Step 5: Finding a value in a B-Tree¶
Implement the following function:
int chidb_Btree_find(BTree *bt, npage_t nroot, key_t key, uint8_t **data, uint16_t *size);
Step 6: Insertion into a leaf without splitting¶
Implement the following functions:
int chidb_Btree_insertInTable(BTree *bt, npage_t nroot,
key_t key, uint8_t *data, uint16_t size);
int chidb_Btree_insert(BTree *bt, npage_t nroot, BTreeCell *btc);
int chidb_Btree_insertNonFull(BTree *bt, npage_t npage, BTreeCell *btc);
Take into account that, at this point, chidb_Btree_insert
will be
little more than a call to chidb_Btree_insertNonFull
. Also, even if
at this point you are only inserting in leaf nodes, that doesn’t mean
that your implementation shouldn’t work on a database file that does
have internal nodes. So, chidb_Btree_insertNonFull
should still
traverse the tree in search of the leaf node to insert the cell in (but
assuming that splitting will not be necessary)
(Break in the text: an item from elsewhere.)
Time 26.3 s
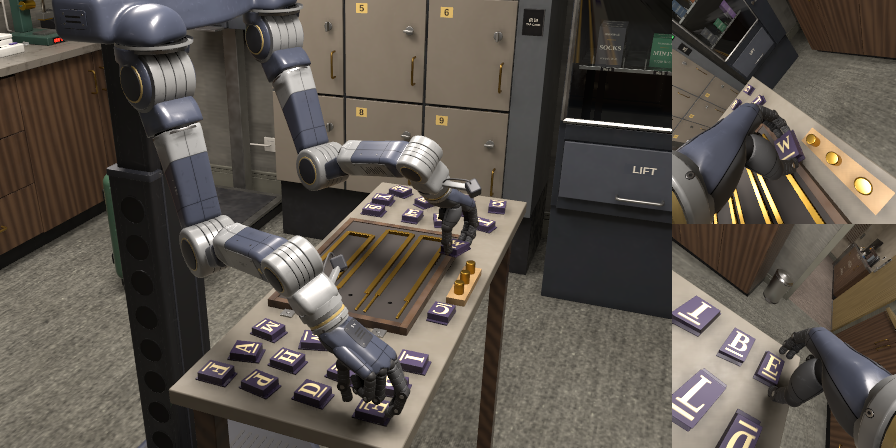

Since the chidb file format is a subset of the SQLite format, once this step is completed you will be able to create a chidb file and open it in SQLite, as long as you include a valid schema table in the file.
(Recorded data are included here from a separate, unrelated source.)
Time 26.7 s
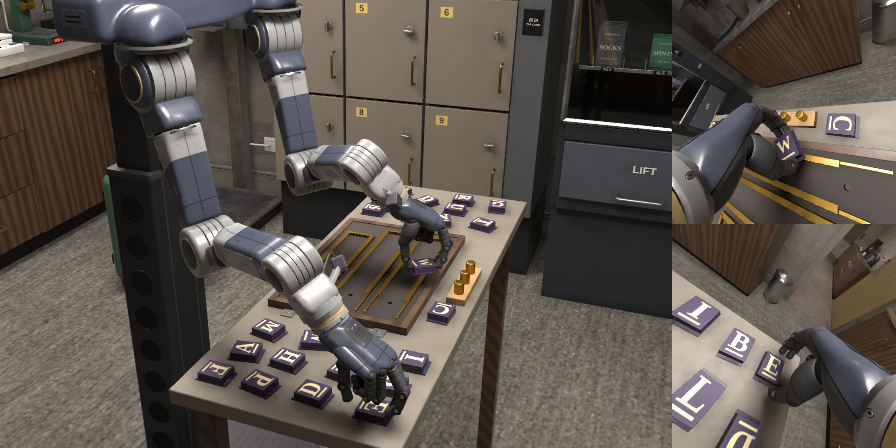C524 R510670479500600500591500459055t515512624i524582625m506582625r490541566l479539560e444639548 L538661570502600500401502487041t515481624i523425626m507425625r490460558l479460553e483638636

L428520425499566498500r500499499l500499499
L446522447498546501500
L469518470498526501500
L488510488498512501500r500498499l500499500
Step 7: Insertion with splitting¶
Implement the following function:
int chidb_Btree_split(BTree *bt, npage_t npage_parent, npage_t npage_child,
ncell_t parent_cell, npage_t *npage_child2);
Note that you will also have to modify chidb_Btree_insert
and
chidb_Btree_insertNonFull
to split nodes when necessary.
Step 8: Supporting index B-Trees¶
Supporting index B-Trees affects almost all of the previous functions. As such, this step can either be done from the very beginning (at the cost of complicating the implementation of the previous functions), or added at the end (simplifying the implementation of the previous functions, but adding more work at the end of this assignment).
Besides modifying the previous functions, you will also have to implement the following function:
int chidb_Btree_insertInIndex(BTree *bt, npage_t nroot, key_t keyIdx, key_t keyPk);